Sometimes interpretation is helped by having two sets of controls with different possible sources of bias. For example, a link has been suggested between the phenoxy herbicides 2,4-D and 2,4,5-T and soft tissue sarcoma. Some case-control studies to test this have taken referents from the general population, whereas others have used patients with other types of cancer. Studies using controls from the general population will tend to overestimate risk because of differential recall, whereas studies using patients with other types of cancers as controls will underestimate risk if phenoxy herbicides cause cancers other than soft tissue sarcoma. The true risk might therefore be expected to lie somewhere between estimates obtained with the two different designs.

When cases and controls are both freely available then selecting equal numbers will make a study most efficient. However, the number of cases that can be studied is often limited by the rarity of the disease under investigation. In this circumstance statistical confidence can be increased by taking more than one control per case. There is, however, a law of diminishing returns, and it is usually not worth going beyond a ratio of four or five controls to one case.

Ascertainment of exposure

Many case-control studies ascertain exposure from personal recall, using either a self administered questionnaire or an interview. The validity of such information will depend in part on the subject matter. People may be able to remember quite well where they lived in the past or what jobs they did. On the other hand, long term recall of dietary habits is probably less reliable.

Sometimes exposure can be established from historical records. For example, in a study of the relation between sinusitis and subsequent risk of multiple sclerosis the medical histories of cases and controls were ascertained by searching their general practice notes. Provided that records are reasonably complete, this method will usually be more accurate than one that depends on memory.

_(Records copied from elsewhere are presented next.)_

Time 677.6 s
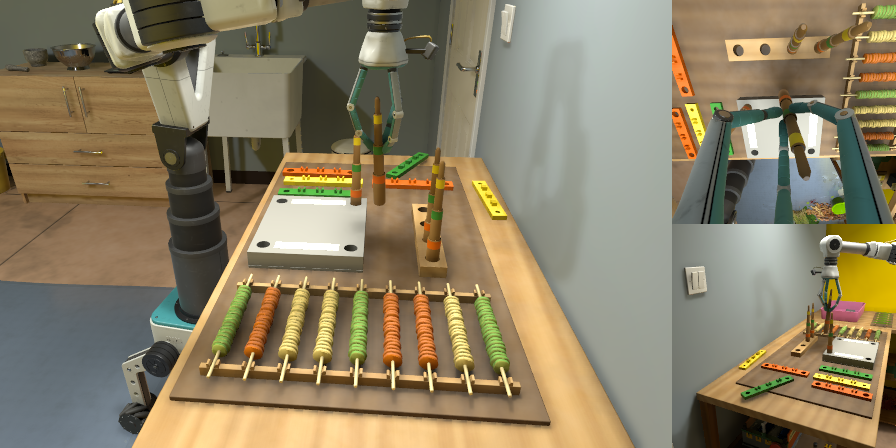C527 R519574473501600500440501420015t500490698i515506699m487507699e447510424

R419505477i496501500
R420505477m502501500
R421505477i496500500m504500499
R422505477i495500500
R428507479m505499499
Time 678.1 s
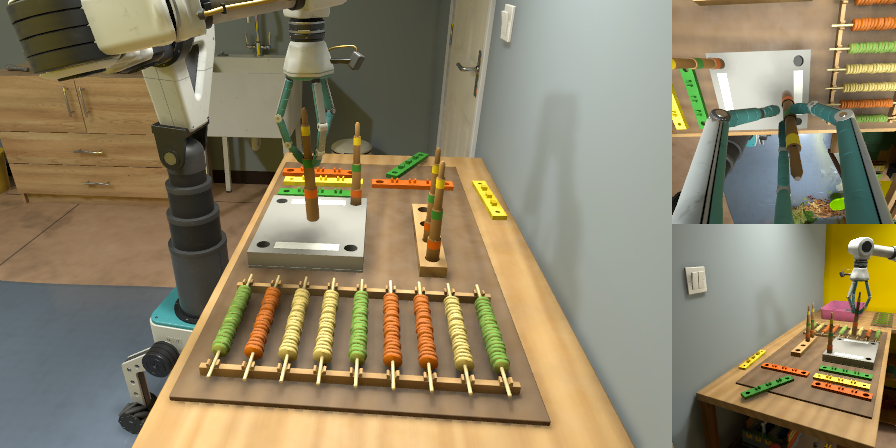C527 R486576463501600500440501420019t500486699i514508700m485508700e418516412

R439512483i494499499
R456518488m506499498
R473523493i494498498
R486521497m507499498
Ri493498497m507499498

Occasionally, long term biological markers of exposure can be exploited. In an African study to evaluate the efficiency of BCG immunisation in preventing tuberculosis, history of inoculation was established by looking for a residual scar on the upper arm. Biological markers are only useful, however, when they are not altered by the subsequent disease process. For example, serum cholesterol concentrations measured after a myocardial infarct may not accurately reflect levels before the onset of infarction.

Analysis

The statistical techniques for analysing case-control studies are too complex to cover in a book of this length. Readers who wish to know more should consult more advanced texts or seek advice from a medical statistician

Cross sectional studies

A cross sectional study measures the prevalence of health outcomes or determinants of health, or both, in a population at a point in time or over a short period. Such information can be used to explore aetiology – for example, the relation between cataract and vitamin status has been examined in cross sectional surveys. However, associations must be interpreted with caution. Bias may arise because of selection into or out of the study population. A cross sectional survey of asthma in an occupational group of animal handlers would underestimate risk if the development of respiratory symptoms led people to seek alternative employment and therefore to be excluded from the study. A cross sectional design may also make it difficult to establish what is cause and what is effect. If milk drinking is associated with peptic ulcer, is that because milk causes the disease, or because ulcer sufferers drink milk to relieve their symptoms? Because of these difficulties, cross sectional studies of aetiology are best suited to diseases that produce little disability and to the presymptomatic phases of more serious disorders.

Other applications of cross sectional surveys lie in planning health care. For example, an occupational physician planning a coronary prevention programme might wish to know the prevalence of different risk factors in the workforce under his care so that he could tailor his intervention accordingly.